Para simular de forma segura a dor muscular, a equipa usaou um composto chamado fator de crescimento nervoso, uma proteína que normalmente mantém os nervos saudáveis, mas quando injetada nos músculos da mão provoca dor durante vários dias, especialmente ao movimentar a mão. No entanto, é seguro, temporário e não causa danos.
De seguida, usaram uma técnica chamada estimulação magnética transcraniana (EMT) para medir a atividade cerebral. A EMT envia pequenos impulsos magnéticos para o cérebro, e usamos estes sinais para criar um mapa de como o cérebro controla a mão, feito para cada participante do estudo.
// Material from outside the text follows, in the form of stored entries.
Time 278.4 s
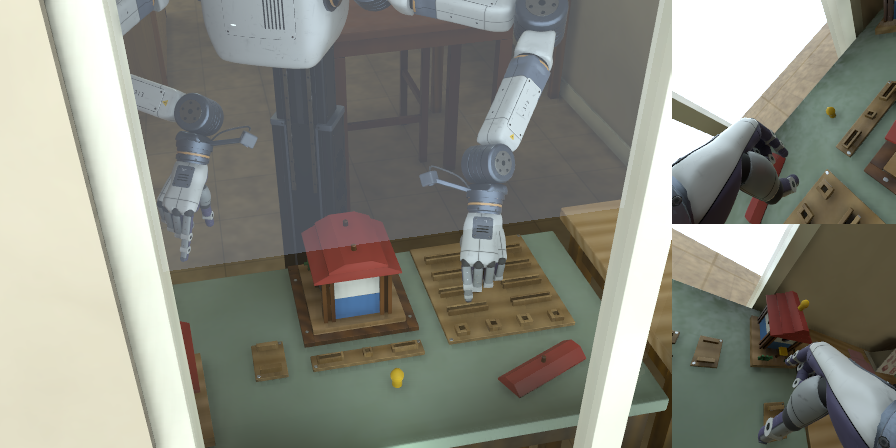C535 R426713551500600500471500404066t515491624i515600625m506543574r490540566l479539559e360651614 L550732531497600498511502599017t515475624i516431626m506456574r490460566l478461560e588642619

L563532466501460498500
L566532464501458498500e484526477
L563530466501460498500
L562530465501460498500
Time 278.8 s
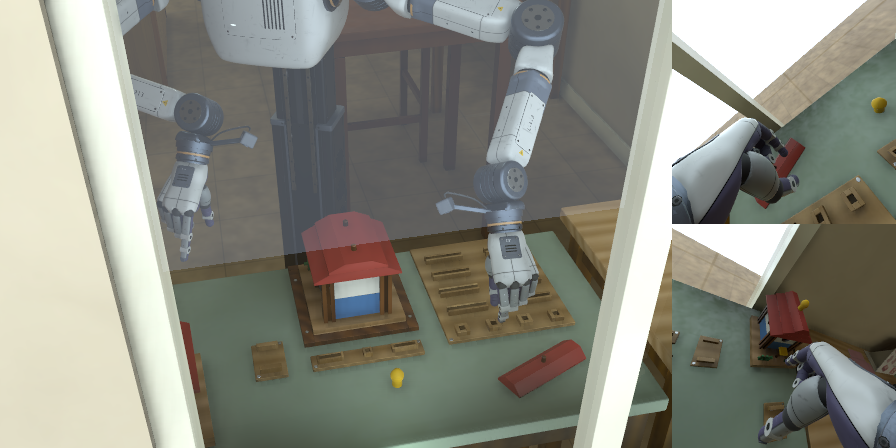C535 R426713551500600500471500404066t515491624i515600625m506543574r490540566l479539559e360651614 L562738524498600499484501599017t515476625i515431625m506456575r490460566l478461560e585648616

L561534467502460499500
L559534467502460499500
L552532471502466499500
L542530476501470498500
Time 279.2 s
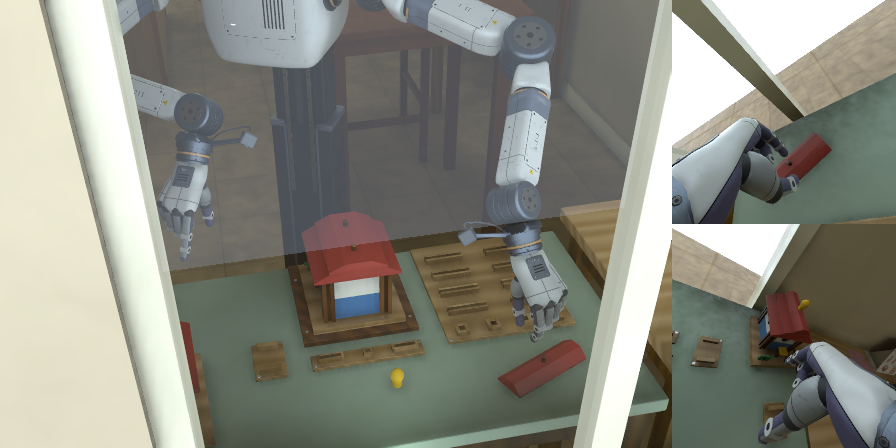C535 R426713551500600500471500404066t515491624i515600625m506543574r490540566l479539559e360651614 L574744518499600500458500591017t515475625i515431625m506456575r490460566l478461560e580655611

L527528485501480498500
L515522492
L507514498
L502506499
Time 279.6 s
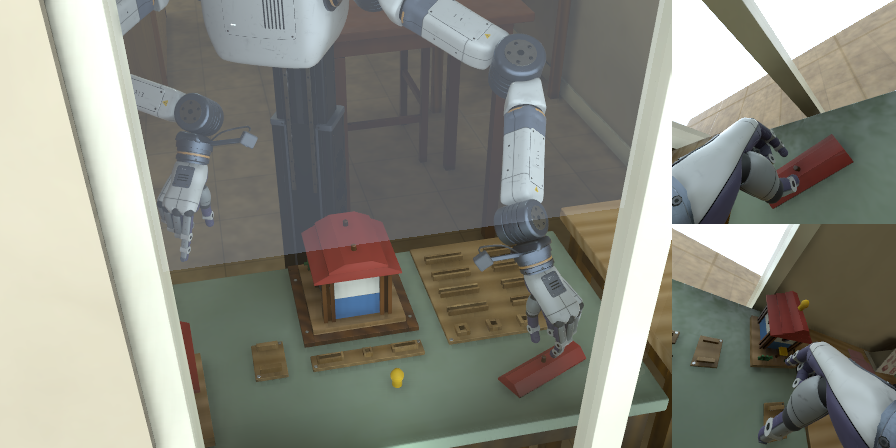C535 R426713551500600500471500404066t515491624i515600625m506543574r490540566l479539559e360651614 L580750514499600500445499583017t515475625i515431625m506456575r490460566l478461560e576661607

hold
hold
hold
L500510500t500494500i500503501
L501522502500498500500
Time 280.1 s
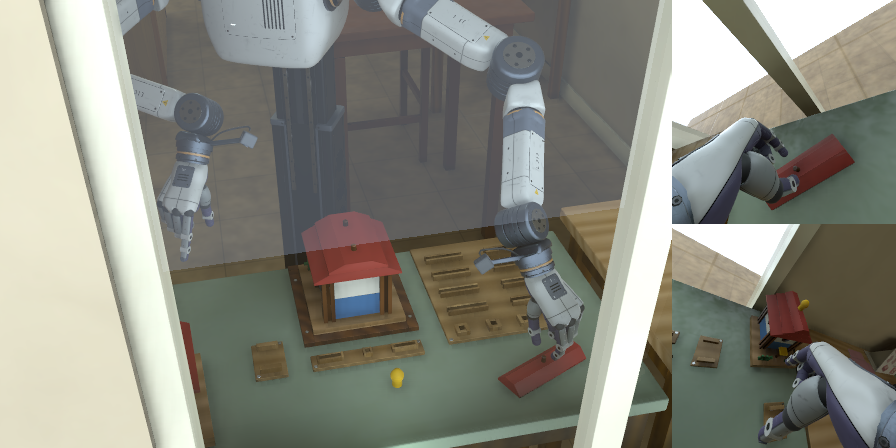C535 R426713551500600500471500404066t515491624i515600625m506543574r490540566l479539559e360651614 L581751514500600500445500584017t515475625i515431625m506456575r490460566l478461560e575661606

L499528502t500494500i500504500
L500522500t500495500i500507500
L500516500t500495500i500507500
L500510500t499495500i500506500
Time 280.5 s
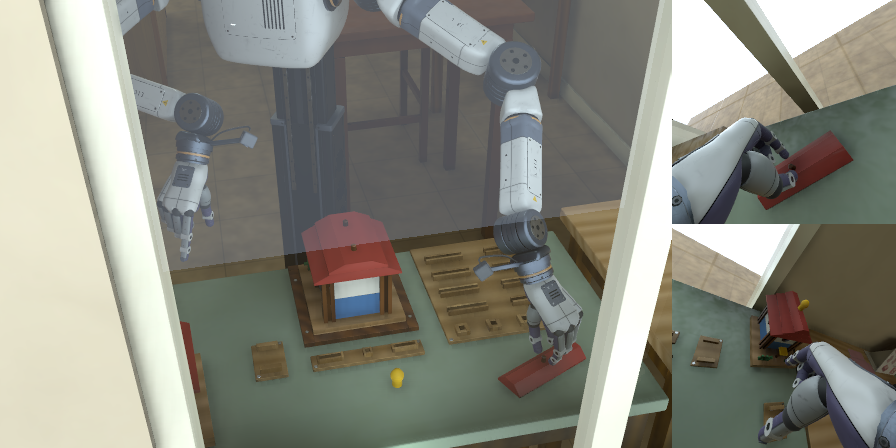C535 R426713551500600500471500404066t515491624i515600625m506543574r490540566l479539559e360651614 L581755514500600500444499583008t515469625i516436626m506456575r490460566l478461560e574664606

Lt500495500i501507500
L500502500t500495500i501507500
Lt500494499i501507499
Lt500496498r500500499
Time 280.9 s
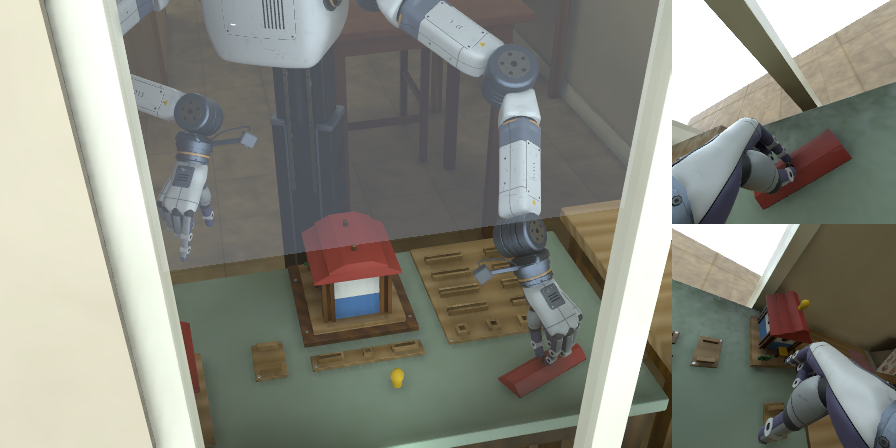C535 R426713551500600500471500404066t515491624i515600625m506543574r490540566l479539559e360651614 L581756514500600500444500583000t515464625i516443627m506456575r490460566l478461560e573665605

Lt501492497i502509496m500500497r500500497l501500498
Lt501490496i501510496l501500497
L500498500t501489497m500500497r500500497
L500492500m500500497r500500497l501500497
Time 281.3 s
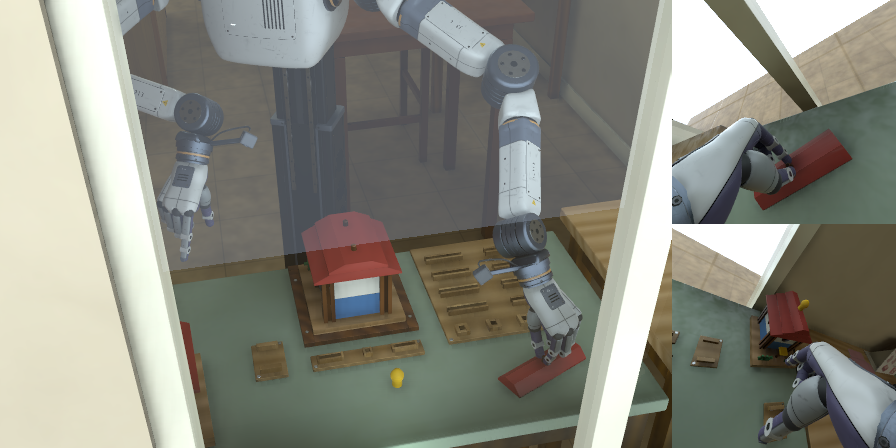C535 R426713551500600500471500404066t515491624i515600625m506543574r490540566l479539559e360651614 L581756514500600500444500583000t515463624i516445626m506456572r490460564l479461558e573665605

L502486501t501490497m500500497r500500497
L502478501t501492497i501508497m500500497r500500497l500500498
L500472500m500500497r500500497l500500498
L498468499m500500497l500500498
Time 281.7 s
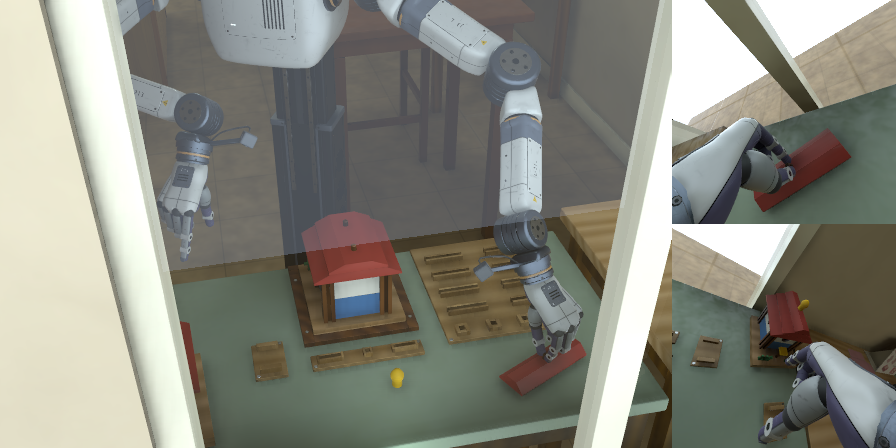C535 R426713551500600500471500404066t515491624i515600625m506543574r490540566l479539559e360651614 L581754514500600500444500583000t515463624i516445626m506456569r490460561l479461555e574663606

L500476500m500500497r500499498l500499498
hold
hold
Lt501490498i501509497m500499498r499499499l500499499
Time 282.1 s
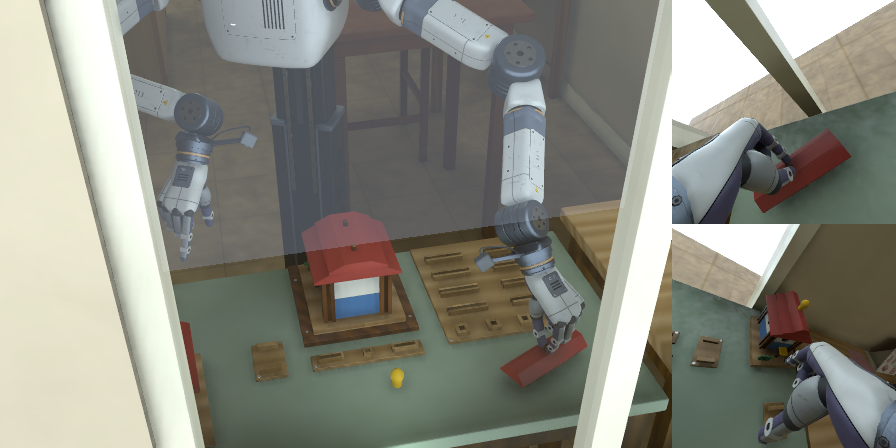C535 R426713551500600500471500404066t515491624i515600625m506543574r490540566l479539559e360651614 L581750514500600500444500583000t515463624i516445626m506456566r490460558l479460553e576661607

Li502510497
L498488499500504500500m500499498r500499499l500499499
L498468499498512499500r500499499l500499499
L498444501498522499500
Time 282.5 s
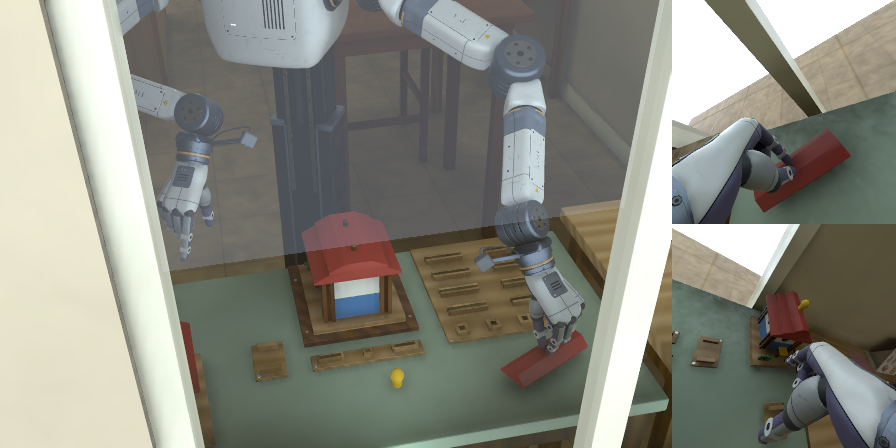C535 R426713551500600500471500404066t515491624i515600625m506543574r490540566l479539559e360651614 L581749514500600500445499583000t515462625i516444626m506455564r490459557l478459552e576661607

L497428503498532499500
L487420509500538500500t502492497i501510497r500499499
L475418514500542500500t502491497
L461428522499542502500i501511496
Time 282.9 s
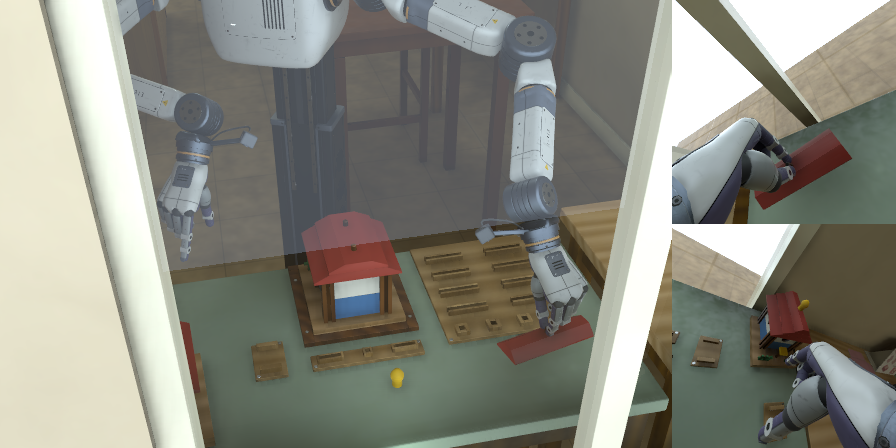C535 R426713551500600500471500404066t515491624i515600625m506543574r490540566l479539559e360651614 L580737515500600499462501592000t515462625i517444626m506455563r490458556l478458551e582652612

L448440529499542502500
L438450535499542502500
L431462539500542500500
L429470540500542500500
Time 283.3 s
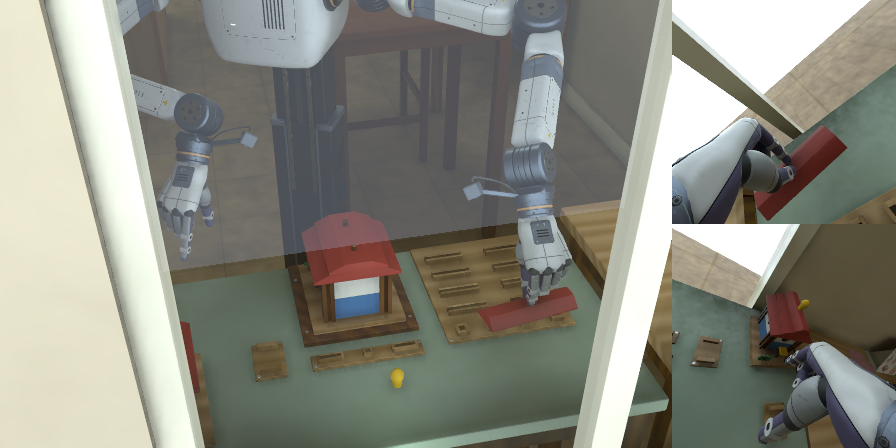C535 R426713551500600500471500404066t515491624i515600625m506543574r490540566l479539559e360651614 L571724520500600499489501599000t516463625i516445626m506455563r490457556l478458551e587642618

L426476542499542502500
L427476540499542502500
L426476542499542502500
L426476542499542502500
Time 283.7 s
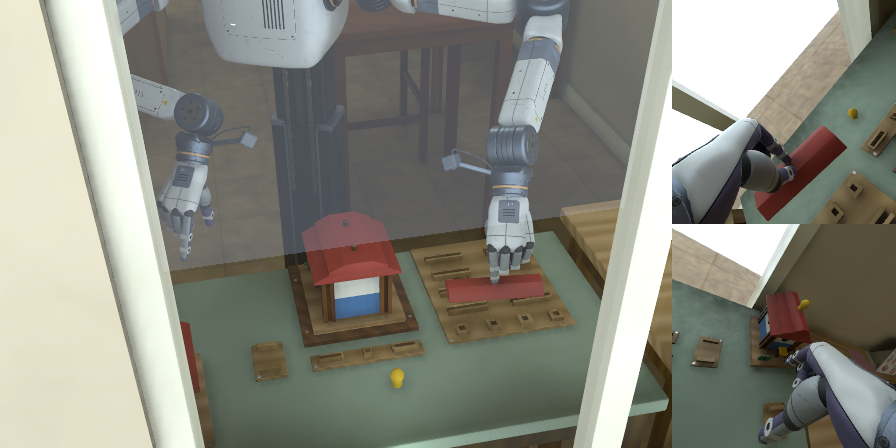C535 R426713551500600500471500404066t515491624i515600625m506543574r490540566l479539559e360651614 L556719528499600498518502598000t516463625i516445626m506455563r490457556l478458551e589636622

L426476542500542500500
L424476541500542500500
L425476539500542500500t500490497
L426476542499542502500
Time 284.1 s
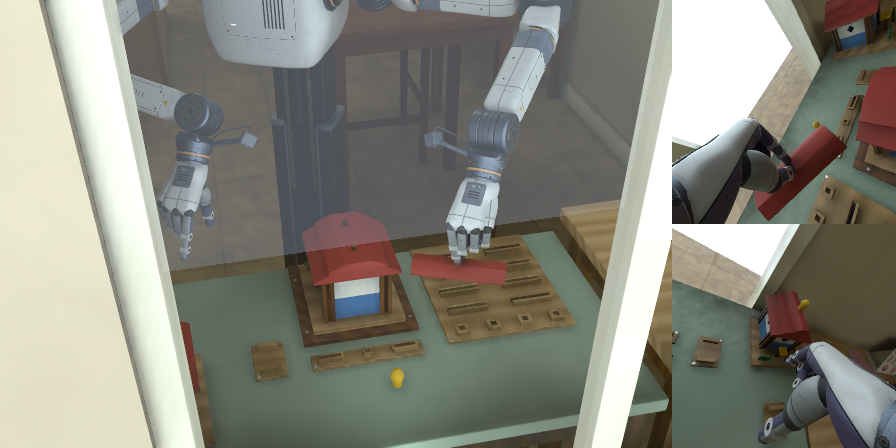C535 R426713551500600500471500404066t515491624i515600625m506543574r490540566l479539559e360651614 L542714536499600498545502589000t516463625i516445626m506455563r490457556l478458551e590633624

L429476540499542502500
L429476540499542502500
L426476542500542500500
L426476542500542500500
Os investigadores construíram estes mapas antes da injeção de dor e voltaram a medi-los dois dias depois e oito dias depois, para ver se a dor alterava o funcionamento cerebral.
Uma diferença impressionante
Ao comparar os cérebros de músicos e não músicos, as diferenças foram impressionantes. Mesmo antes de induzir a dor, os músicos apresentavam um mapa da mão mais refinado no cérebro, e quanto mais horas tinham passado a praticar, mais apurado esse mapa se mostrava.
Após a indução da dor, os músicos relataram sentir menos desconforto em geral. E enquanto o mapa da mão no cérebro dos não músicos encolhia após apenas dois dias de dor, os mapas nos cérebros dos músicos mantiveram-se inalterados. Surpreendentemente, quanto mais horas tinham treinado, menos dor sentiam.
Este foi um estudo pequeno, com apenas 40 participantes, mas os resultados mostraram claramente que o cérebro dos músicos responde de forma diferente à dor.
O treino parece ter criado uma espécie de proteção contra os efeitos negativos habituais, tanto na intensidade da dor sentida como na reação das áreas motoras do cérebro.
Claro que isto não significa que a música seja uma cura para a dor crónica. Mas demonstra que o treino e a experiência a longo prazo podem moldar a forma como percebemos a dor.